Se la notte porta consiglio, figuriamoci quattro anni: True Detective era stata salutata come una delle proposte seriali più innovativi, intense e qualitativamente elevate di sempre, con quel suo viaggio dallo sguardo noir e allucinato tra un disperato nichilismo e le paludi fangose dell’animo umano. Quanta delusione, poi, quando la seconda cercò stancamente di ripetere gli stilemi della prima senza però riuscirne minimamente ad eguagliarne le altezze emotive. Ecco che allora Pizzolato ha ben pensato di prendere una lunga pausa e riordinare le idee, dando vita a una terza stagione che riprende il meglio della sua creazione in un mix incredibilmente appassionante e profondo. E non crediate a chi vi dice che la prima era comunque meglio: qua siamo dalle parti del capolavoro.
Si, c’è Mahershala Ali uno e trino che nella notte degli Oscar 2019 incrocerà le dita per prendere la statuetta; ma non solo. True Detective fonda la sua storia e la sua essenza su uno sfasamento: temporale, prima di tutto, perché narrativamente il racconto si snoda lungo tre binari che corrono paralleli ma lontani, coprendo trentacinque anni di indagini sulla misteriosa sparizione di due bambini. E nonostante questa corsa ad ostacoli (non è facile reggere bene e senza confusioni tre racconti cronologicamente distinti), storytelling, regia e stile sembrano tutt’uno: ricollegandosi, oltretutto, a quella prima storia dove il protagonista McConaughey diceva che “il tempo è un cerchio piatto” inducendo inquietanti e suggestive riflessioni sul tema. Certo, ormai il discorso è ampiamente dibattuto e sviscerato anche sul grande schermo (vedi Nolan), ma è indubbio che la lunga serialità del piccolo schermo si presti meglio all’argomento.

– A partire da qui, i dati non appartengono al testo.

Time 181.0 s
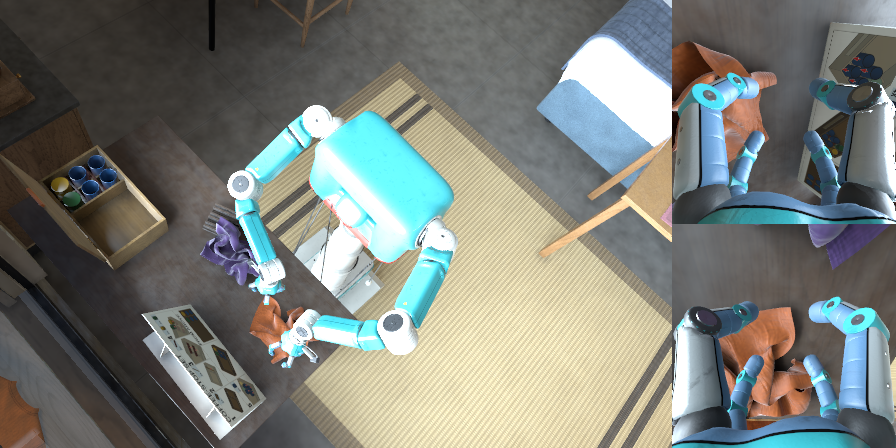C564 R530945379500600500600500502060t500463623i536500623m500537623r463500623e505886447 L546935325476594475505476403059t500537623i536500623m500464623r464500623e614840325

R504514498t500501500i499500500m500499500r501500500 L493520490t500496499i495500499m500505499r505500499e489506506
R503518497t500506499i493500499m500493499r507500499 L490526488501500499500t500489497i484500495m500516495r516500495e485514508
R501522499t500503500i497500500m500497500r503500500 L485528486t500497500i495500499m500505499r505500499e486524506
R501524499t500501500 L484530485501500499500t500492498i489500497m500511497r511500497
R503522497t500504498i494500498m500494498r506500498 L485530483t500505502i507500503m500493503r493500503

True Detective 3 bilancia perfettamente l’attenzione tra il protagonista – che ovviamente ci si aspetta poco attendibile: il racconto in prima persona è sempre sdrucciolevole, nei gialli – e tutto il mondo di brillocca umanità che gli gira intorno, fatto di tristezze infinite e infinite malinconie familiari. Quella di Ali è una figura al contempo tragica e misteriosa, affascinante nelle sue diversità tra una sua declinazione temporale e un’altra: ma è soprattutto l’abilità della scrittura che rende la storia del personaggio così fumosa e insieme così densa. Perché Wayne Hans (il detective che indaga sui fratelli, che torna ad esserne coinvolto per risvolti sul caso dieci anni dopo, e che ben trentacinque anni più tardi viene intervistato al riguardo da una giornalista tv) è un eroe-antieroe che porta con sé buio e luce: capiamo subito che qualcosa è andato storto nel corso delle sue investigazioni e nel terzo, bellissimo episodio (The Big Never) diventa chiaro che quel qualcosa l’ha provocata lui. True Detective assume allora le dimensioni gigantesche e potenti di uno scandaglio sul potere del senso di colpa, sulla tragica consapevolezza della propria fallibilità e sull’impotenza di fronte al tempo che passa – il tutto immerso nelle atmosfere rarefatte della polverosa America di provincia capace ancora di suggestionare e affascinare, mentre la serie HBO segna un ritmo lento ma inesorabile, che si avvolge intorno al pericoloso, scivoloso concetto di tempo (Siamo del tempo e nel tempo, dice Wayne).
È in questo modo che la colpa diventa una gabbia infestata dai demoni personali: e la scissione, la scansione del tempo è un pretesto, un artificio tecnico (come quella operata nel montaggio tecnico, come quello che passa tra una stagione e un’altra, come quello che la giornalista tv utilizza per intervistare il protagonista) che usiamo per illuderci. Tanto alla fine non siamo che intrappolati tutti in una sorta di eterno, doloroso ritorno.